When we walked the Crossing in 2008, a gap in the cloud opened just as we were about to descend to the Emerald Lakes. This photo is replica of one we took on that earlier trip, with the main difference being that in 2008 Lillian was wearing her waterproof shell. This time it was hot, so hot that we had to ration our water (we had brought 1.5 litres each which was not enough).

The descent from the Red Crater to the Emerald Lakes is a steep path covered with gravel and stones. A few of the walkers were struggling on the loose surface. It wasn’t a problem but when the trail is busy I imagine this could be a bit of choke point!

There are three Emerald Lakes with a small trail around the lowest of them which is a pleasant diversion.

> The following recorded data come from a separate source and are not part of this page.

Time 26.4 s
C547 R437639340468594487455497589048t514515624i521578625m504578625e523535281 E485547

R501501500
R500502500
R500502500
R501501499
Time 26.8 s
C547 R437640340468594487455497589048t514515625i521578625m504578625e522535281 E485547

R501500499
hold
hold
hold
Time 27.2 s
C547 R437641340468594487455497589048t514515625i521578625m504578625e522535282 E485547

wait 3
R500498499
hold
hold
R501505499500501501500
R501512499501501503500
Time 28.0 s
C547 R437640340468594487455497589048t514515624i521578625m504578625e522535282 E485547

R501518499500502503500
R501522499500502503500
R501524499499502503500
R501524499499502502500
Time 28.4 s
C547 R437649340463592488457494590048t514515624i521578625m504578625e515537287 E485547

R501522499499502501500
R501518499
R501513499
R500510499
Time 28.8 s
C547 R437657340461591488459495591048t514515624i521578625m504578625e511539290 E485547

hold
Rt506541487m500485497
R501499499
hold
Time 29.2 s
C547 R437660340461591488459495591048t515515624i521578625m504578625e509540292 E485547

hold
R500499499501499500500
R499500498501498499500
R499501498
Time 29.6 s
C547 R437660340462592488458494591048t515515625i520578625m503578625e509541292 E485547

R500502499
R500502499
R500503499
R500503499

From the next section of trail, above the Blue Lake, there is a great view of a (relatively) recent lava flow from the Red Crater. To be specific it is an 1800 year old black basaltic-andesite flow; for more information on the geology that you’ll come across on the Crossing see this post.

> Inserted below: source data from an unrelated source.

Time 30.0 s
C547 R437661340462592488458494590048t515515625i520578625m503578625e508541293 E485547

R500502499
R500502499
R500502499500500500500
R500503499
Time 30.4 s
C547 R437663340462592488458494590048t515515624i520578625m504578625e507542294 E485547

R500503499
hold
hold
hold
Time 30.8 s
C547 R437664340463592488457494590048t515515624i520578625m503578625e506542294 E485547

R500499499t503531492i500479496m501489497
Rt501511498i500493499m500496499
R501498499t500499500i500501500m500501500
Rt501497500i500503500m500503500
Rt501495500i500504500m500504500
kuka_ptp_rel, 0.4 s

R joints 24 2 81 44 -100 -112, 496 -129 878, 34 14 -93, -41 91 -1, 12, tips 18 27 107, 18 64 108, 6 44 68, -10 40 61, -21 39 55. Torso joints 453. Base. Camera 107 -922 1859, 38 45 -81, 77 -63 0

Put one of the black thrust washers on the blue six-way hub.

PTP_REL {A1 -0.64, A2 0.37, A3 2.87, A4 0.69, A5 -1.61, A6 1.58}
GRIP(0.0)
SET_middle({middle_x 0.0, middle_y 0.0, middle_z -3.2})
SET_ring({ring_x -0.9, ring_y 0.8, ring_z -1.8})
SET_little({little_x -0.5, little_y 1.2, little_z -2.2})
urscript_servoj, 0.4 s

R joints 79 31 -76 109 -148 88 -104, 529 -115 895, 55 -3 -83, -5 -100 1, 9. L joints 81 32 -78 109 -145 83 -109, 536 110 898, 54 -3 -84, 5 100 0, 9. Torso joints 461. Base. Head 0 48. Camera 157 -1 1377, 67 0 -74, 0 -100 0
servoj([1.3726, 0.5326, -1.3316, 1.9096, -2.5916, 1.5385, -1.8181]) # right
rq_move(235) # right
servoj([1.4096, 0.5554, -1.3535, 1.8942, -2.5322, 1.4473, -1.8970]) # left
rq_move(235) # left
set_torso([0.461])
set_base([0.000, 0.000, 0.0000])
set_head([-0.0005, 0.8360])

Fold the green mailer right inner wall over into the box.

After the Blue Lake, the trail goes down… and down… and down. Since our 2008 visit it has been reinforced so it much easier underfoot. I guess it must have been tougher 14 years ago, but nevertheless the descent completely destroyed our legs with Lillian still hobbling around three days later.

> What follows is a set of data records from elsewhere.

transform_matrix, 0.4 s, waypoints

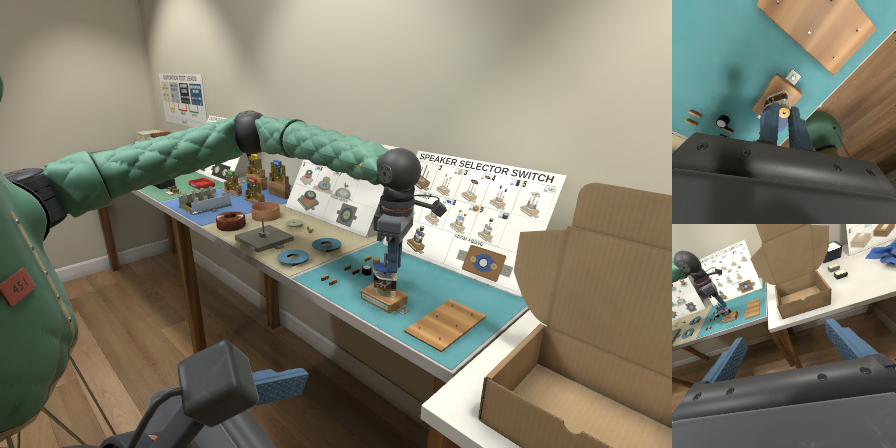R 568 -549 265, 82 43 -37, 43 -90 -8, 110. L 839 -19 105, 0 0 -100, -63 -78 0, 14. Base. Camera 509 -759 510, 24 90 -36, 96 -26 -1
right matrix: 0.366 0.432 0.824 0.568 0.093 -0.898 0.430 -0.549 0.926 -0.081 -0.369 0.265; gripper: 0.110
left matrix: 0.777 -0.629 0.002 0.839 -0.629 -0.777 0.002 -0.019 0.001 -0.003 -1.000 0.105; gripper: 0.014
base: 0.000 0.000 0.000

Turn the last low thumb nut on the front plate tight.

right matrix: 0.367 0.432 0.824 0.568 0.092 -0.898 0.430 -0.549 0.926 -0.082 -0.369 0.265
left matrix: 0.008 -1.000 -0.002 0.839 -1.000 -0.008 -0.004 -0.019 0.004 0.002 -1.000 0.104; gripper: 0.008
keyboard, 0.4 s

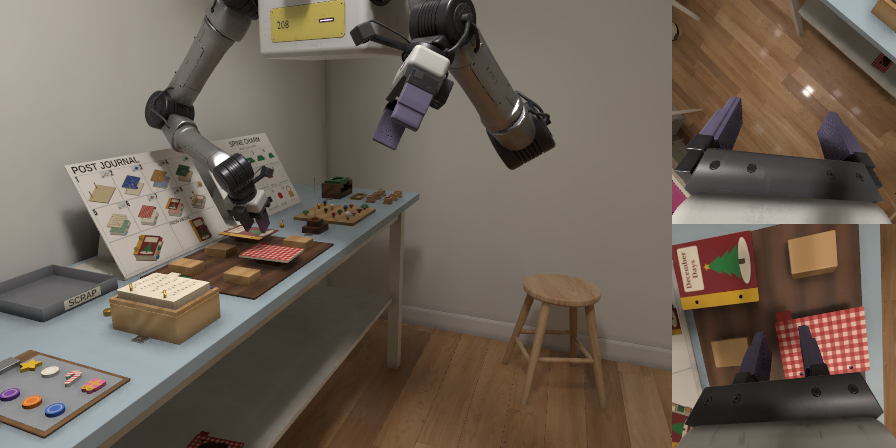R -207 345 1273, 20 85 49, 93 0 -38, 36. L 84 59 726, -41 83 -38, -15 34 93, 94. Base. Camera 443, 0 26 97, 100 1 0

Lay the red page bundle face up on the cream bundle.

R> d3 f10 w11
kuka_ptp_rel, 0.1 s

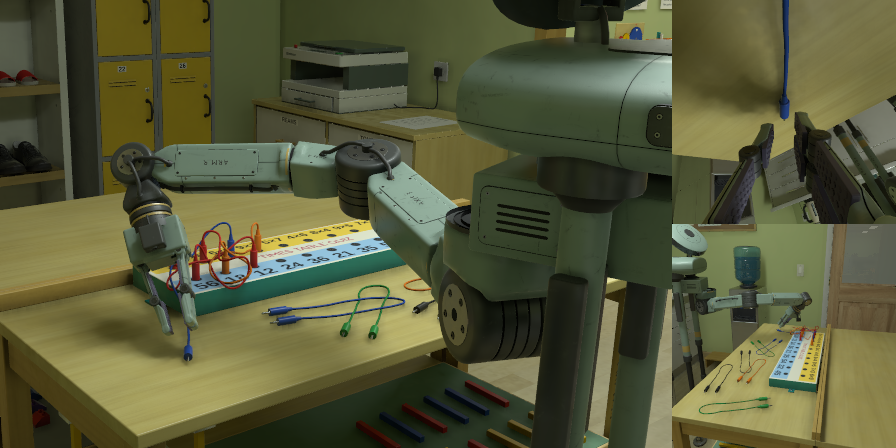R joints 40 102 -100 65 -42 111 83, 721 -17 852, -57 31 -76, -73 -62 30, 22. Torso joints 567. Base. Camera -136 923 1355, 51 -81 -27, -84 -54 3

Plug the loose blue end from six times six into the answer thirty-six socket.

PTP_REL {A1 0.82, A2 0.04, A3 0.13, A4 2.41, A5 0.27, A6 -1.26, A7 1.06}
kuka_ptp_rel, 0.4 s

My feet were feeling sore on the descent so I persuaded Lillian to stop for a foot soak in one of the streams we crossed. The water was grey and warm but still felt soothing… I think it was the outflow from the Ketetahi Hot Springs.

We also noticed that the trail down took a different route from 14 years ago, with I think a new trail below the Keretahi Shelter. This would make sense as the previous Keretahi hut was destroyed in a 2012 eruption of Mt Tongariro. Yes, 2012, five years after we first walked over the Crossing! An impressive video of that eruption is here. Towards the end of the descent, the laher flow (see above) that resulted from that eruption means that the stream is now flowing along what appears to be a new river-bed. At one point the stream splits into two which I’ve never see in a mature stream system.

Once we reached the official end of the trail, we still had a 1km trudge down the gravel road back to the parking area, hugging the edge where there was some shade from the forest. We had been dreaming of the two cans of Diet Coke and bottle of warm water that were in the back of our car.  When we finally got there, the luke-warm Coke was delicious!

Strava Stats

Total Distance : 25.6km

Total Ascent: 999m

Cumulative Walking Time (not including stops) at key points: South Crater (1 hour 35 mins), turn off for Mt Tongariro just before the Red Crater (2 hours 15 minutes), return to trail after climbing Mt Tongariro ( 3 hours 10 minutes), start of the descent just after the Blue Lake (4 hours), end of trail (6 hours 15 minutes), shuttle carpark (6 hours 25 minutes).